Dans La Mère de tous les mensonges, la réalisatrice marocaine Asmae El Moudir plonge dans le passé tabou de sa famille

La voix d’une femme sur des images de fête : « La nuit où j’ai gobé le mensonge de ma mère. » C’est celle d’Asmae El Moudir, une jeune réalisatrice marocaine. Elle est venue à Casablanca, chez ses parents, pour les aider à déménager et a retrouvé une photo, celle d’une petite fille. C’est elle enfant, lui a toujours dit sa mère. Elle est à présent persuadée que c’est quelqu’un d’autre et va chercher à comprendre. Pas facile de délier les langues ! Elle met alors en place un dispositif : elle construit, avec son père, une maquette de son quartier, de la maison de son enfance, et y installe peu à peu des figurines représentant les membres de sa famille, leurs voisins. Un moyen possible pour faire parler ceux qui, depuis des années,  taisent une histoire familiale lourde. 

Une dictatrice

Des faits qui renvoient à l’histoire du Maroc, une période de répression, d’emprisonnement, de morts. Une histoire dont on évite de parler, trop douloureuse. Quand une des figurines évoque un voisin tué par balles en juin 1981, ressurgissent les événements terribles, les émeutes du pain et leurs centaines de morts. Des souvenirs aussi durs que Zahra, la grand-mère, figure centrale du film, une « dictatrice » qui voue un culte à Hassan II dont elle garde une photo encadrée, la seule autorisée dans la maison. Elle agresse son fils, ne se reconnaissant pas dans la figurine qui la représente, exige qu’on fasse venir un peintre pour qu’il fasse son portrait, qu’elle détruit immédiatement. Elle traite sa petite fille, qui lui parle de son métier de réalisatrice, de dépravée. Elle gâche même la fête que sa famille lui a gentiment préparée, « rabat joie professionnelle ! » Une vieille femme qui a beaucoup souffert jadis, rongée par une haine familiale terrible.
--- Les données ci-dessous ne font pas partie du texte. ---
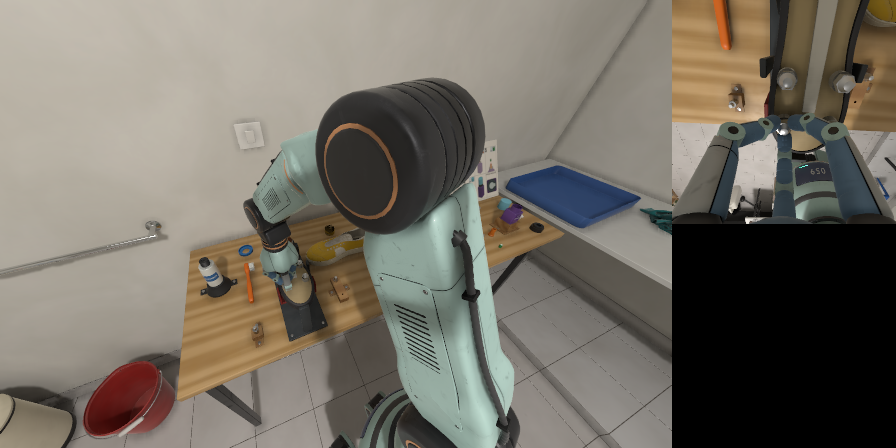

Pour démêler ce tissu de non-dits, de mensonges et en faire un film, il aura fallu près de dix ans de préparation à Asmae El Moudir. Des décors éclairés avec soin, alternant avec des images d’archives et des photos, une mise en scène au cordeau, ont valu à La Mère de tous les mensonges le prix de la mise en scène à Cannes (Un Certain Regard). Il a obtenu le prix Étudiant de la première œuvre à la 45e édition de Cinemed, et fait partie de films sélectionnés  à la 21e édition d’Africapt.

ANNIE GAVA

La Mère de tous les mensonges, d’Asmae El Moudir, a été présenté lors de la dernière édition d’Africapt qui s’est tenue du 9 au 14 novembre.

En salles le 28 février 2024

Ce film a été choisi pour représenter le Maroc aux Oscars.